There is an application on Facebook that identifies when the user is logging in/off and from where. As of right now, this is available through Facebook’s Downloaded Information feature (Facebook changes where information can be found sporadically and typically without notice). This identifies the IP address that accessed the Facebook account and the the date and time associated with the login/off. As I have indicated before, I think this type of information may prove applicable in FLSA cases because it can show where the user is posting and when the poster is logged on and off; however, it may not prove helpful if the user maintains a continual login.

So employers, here are my tips on the issue:

  1. Get good “open the door” evidence.

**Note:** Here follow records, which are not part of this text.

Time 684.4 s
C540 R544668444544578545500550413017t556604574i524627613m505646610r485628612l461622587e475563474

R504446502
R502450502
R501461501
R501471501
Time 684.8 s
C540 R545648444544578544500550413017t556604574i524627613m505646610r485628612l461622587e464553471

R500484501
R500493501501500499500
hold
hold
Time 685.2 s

If you want to argue to a court that relevant evidence is out there, you have to be able to show that the evidence is indeed out there, not hypothetically speaking may be out there and may show something that might be somewhat relevant to the case, though not likely. This typically comes from your employees, or in other words, the employees who don’t like other employees who they believe are taking advantage of the company or being treated more fairly or, in many cases, they just don’t like the person, whatever. Many times, your employees are your evidence gatherers. You’ve already been told you should not to be “friends” or “followers” of your employees, so you aren’t getting this information, right? And with employees only beginning to learn how to use privacy settings effectively, much of the information remains, to some degree, public. What this means is that you should foster an open door environment where employees feel free to share this information and, at the very least, provide an anonymous reporting mechanism, which is how Aaron’s obtained Plaintiff Jewell’s social media posts it used in its evidence, to allow your employees to provide this information anonymously if they so choose. I would not encourage a snitching or tattletale environment because, unless you are a high school principal, you should leave such antics where they belong — buried in the past.

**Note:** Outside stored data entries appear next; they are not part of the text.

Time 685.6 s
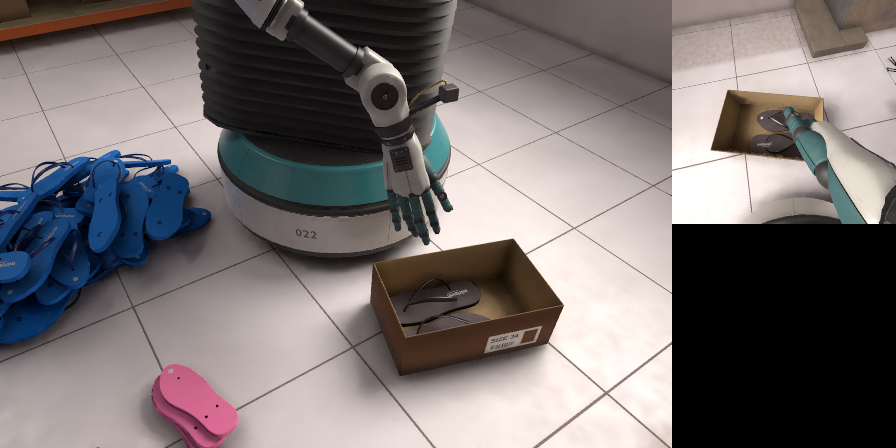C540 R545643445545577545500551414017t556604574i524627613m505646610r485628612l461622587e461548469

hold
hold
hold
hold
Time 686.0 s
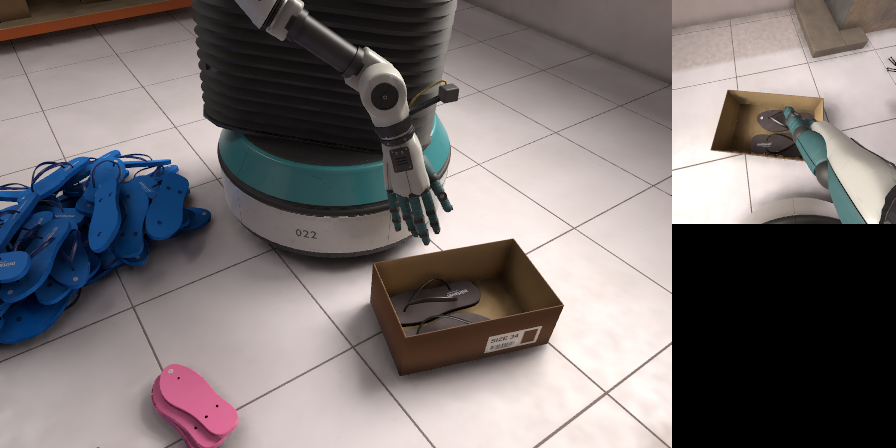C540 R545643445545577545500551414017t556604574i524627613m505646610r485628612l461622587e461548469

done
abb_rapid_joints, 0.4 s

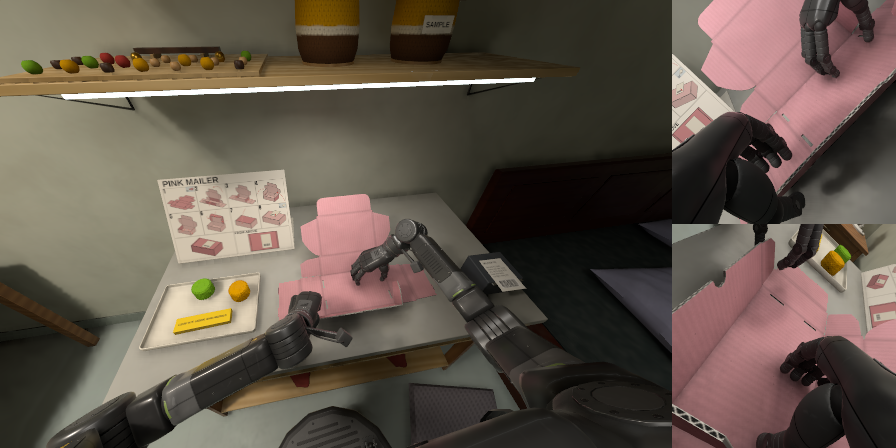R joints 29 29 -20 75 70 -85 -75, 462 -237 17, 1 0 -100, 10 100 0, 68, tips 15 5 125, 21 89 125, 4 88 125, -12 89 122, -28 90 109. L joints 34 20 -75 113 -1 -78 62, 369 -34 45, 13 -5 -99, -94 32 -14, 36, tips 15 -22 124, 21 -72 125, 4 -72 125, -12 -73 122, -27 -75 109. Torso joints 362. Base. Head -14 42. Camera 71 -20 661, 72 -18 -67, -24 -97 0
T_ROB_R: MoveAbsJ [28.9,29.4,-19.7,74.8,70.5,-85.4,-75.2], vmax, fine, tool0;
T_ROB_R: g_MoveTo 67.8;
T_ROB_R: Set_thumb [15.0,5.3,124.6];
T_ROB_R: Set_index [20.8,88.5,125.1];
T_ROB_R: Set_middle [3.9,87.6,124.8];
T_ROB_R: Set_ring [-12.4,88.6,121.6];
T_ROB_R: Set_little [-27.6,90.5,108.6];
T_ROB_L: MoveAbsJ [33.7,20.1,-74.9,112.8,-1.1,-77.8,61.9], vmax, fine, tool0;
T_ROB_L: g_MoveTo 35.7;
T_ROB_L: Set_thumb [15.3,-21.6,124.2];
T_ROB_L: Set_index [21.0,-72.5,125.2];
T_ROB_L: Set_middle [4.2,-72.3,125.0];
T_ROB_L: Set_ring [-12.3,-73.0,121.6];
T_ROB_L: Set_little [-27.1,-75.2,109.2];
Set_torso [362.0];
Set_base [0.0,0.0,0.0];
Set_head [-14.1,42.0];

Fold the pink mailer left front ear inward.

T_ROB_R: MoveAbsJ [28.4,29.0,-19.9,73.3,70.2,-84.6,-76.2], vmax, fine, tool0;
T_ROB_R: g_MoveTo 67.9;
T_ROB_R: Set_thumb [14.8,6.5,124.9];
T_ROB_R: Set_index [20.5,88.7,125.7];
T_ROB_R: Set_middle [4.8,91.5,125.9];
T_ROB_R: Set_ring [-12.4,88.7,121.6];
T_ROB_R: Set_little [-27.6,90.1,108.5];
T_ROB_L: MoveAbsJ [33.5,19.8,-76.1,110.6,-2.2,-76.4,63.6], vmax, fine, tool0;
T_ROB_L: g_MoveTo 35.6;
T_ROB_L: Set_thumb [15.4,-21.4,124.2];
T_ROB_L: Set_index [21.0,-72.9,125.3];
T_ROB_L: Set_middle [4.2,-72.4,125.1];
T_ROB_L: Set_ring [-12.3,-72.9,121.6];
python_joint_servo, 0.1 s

  2. Make sure the evidence you are seeking will ultimately be relevant to your case. Make sure the evidence you are seeking will, at the end of the day, be relevant to your case. In this case, Aaron’s did a decent job with their discovery requests and in asking the court for social media evidence — the request was narrowly tailored to the issue and identified the specific evidence requested. I just think the evidence the defendant was asking for was, like the court said, too burdensome to extract and, at the end of the day, not really helpful in getting to the ultimate issue of the case. In a smaller FLSA case, maybe it would have been feasible, but not in one with 1,700+ plaintiffs and not based on the postings of a single plaintiff — unless of course it’s a single-plaintiff case.
  3. Know social media. If you are going to ask for social media, know what is out there. There are three applications through Facebook that contain information that might contain relevant evidence. Don’t limit your discovery requests to just posts and photographs. See what else is available and narrowly tailor your request to get it. For example, in trying to determine whether an employee was really sick at home and not on in another state on vacation, see where the employee has checked in through the “check in” function.